Today, the revenue that is recorded and the profits that are earned are not only more truthful, but sustainable. Today’s businesses are growing with muscle instead of fat, vegetables instead of lard. For those of you who know that in order to make some large profits trading equities, stocks not only need to meet expectations but surpass them. From today and into the near future, growth expectations will be different; they will be more accurate and conservative. This creates an excellent opportunity to exceed those expectations and profit greatly.

And that’s why I am BULLISH on stocks.

 
Midas Mulligan Magoo:
Dow's a horseshit indicator. 40% of it's growth this year is off Caterpillar alone. Can't believe how much people love the taste of sacred cows even when their flanks go rancid.
Agreed with Midas - the Dow needs to crawl into a hole and die. It's not representative of the market, and the financial media should stop reporting on it. S&P 500 is a far better bellweather.

That said though, I don't think it entirely discredits your analysis. The only thing that worries me is that prices tend to move in ways that are not directly tied to underlying company performance - there is a lot of emotion and "humanity" involved. It brings you back to the old adage that even if you are right, "the market can remain irrational longer than you can remain solvent."

- Capt K - "Prestige is like a powerful magnet that warps even your beliefs about what you enjoy. If you want to make ambitious people waste their time on errands, bait the hook with prestige." - Paul Graham
 

Stupid question- there was a lot of talk about Citi making a profit due to decreased loan loss reserves.

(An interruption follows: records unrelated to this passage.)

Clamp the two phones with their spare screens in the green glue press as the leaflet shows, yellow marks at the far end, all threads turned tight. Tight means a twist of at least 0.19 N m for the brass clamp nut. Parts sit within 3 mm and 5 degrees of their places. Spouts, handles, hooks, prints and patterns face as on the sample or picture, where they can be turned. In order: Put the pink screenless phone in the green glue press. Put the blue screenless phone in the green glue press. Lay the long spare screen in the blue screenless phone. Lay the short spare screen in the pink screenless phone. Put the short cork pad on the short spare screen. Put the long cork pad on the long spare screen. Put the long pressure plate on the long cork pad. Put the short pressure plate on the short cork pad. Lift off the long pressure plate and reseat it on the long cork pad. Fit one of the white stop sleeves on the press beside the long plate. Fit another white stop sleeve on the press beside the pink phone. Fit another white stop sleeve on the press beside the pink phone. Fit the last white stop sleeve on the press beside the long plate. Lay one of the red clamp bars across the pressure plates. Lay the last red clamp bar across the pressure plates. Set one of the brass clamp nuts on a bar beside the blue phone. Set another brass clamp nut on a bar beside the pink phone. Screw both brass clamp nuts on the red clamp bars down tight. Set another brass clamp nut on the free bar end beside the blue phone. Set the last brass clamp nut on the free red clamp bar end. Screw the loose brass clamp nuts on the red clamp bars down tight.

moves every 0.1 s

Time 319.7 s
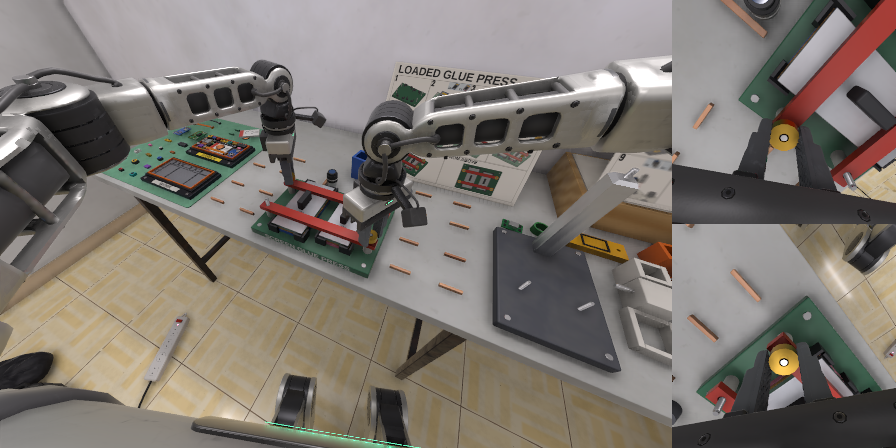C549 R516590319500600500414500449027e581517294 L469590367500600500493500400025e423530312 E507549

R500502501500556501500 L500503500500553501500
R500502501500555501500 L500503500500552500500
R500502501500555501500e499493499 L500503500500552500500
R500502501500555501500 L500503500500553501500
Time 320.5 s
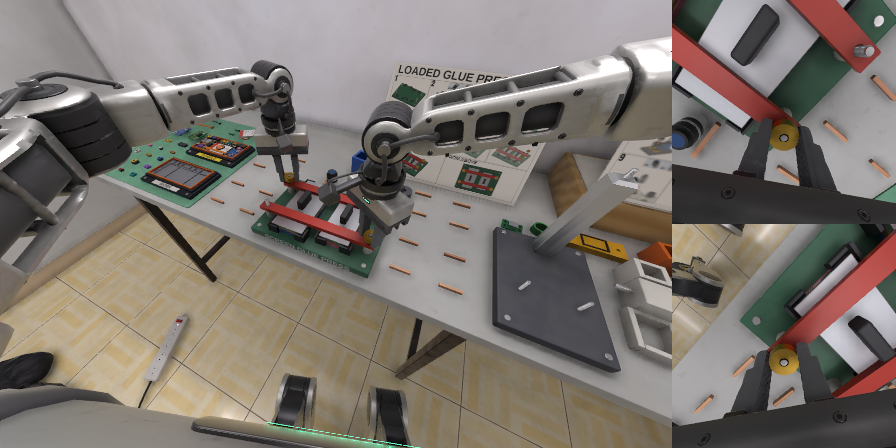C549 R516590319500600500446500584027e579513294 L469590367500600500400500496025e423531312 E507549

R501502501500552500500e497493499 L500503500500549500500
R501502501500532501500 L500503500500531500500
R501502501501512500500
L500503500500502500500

Does this mean that they reduced the amount of money they set aside for future losses, or did they actually take money out of the piggy bank to make it look like they made more money? Its been a hectic day, I haven't had time to look over the reports they released in depth, but I saw a lot of conflicting wording today.

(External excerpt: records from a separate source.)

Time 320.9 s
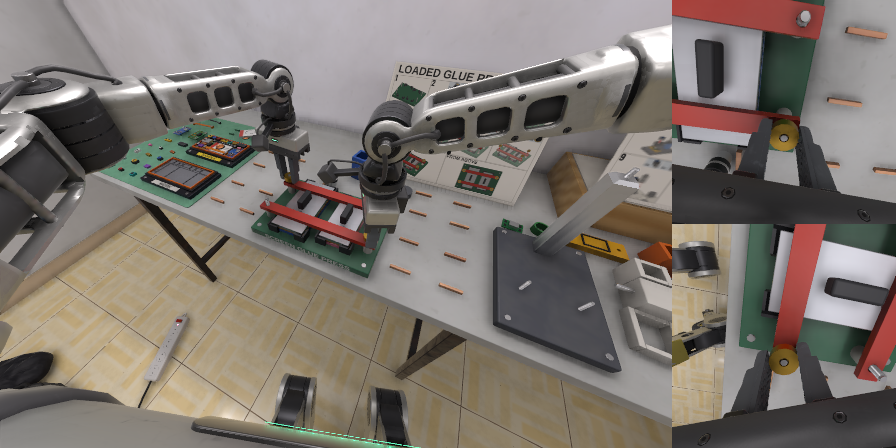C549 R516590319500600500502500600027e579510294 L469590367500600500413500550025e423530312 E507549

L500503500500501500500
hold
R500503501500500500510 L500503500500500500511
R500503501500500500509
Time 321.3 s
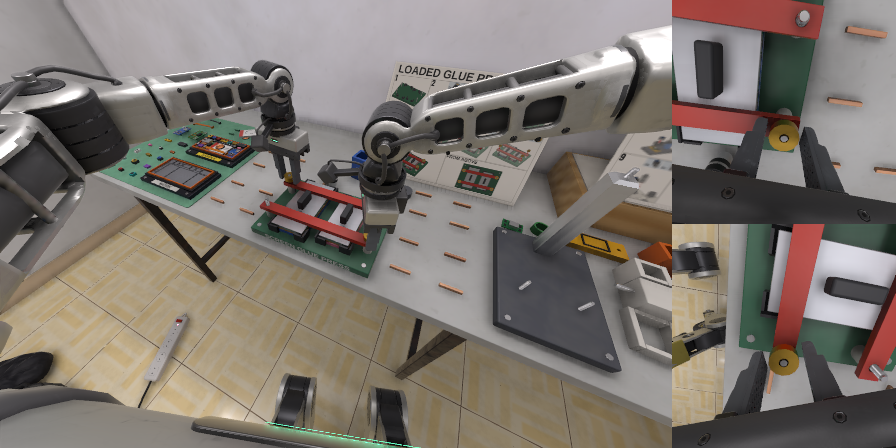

They would be crazy in this fragile environment to take money out of the piggy bank, but I could see Citi doing this.

 

Couple of Points

  1. The increased margin is pretty normal in a recession. Company's trim the fat. My roommate works in a role now that used ot have 5 people, now one.

  2. Agreed that headline comparisons are crap especially for volotile, accounting influenced numbers like Net Income.

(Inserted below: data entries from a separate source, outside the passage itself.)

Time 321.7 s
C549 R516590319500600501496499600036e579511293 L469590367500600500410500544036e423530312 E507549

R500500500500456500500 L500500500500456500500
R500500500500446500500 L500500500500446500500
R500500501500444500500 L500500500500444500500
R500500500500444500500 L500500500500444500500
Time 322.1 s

  3. I think you are guilty of poor comparison in your stock price change vs net income change. For one thing stock prices shouldn't track net income, but cash flow (from a fundemental perspective). Also, equity prices are two volatile to compare using that analysis. Also I don't like the runrate 2 quarters approach. I think you have to do an LTM comparison.

 

All very valid points. I wish I had better software to run a more complete analysis. For how simple it was, it actually took a long time.

In regards to the comment of using cash flow instead of net income, I understand it. Especially if I was running a DCF. How reliable is that?

In regards to the Dow being sh*t, I don't know. My largest fund was started on August 12, 2009, and since then, the Dow has outperformed the S&P500 by 1.5%.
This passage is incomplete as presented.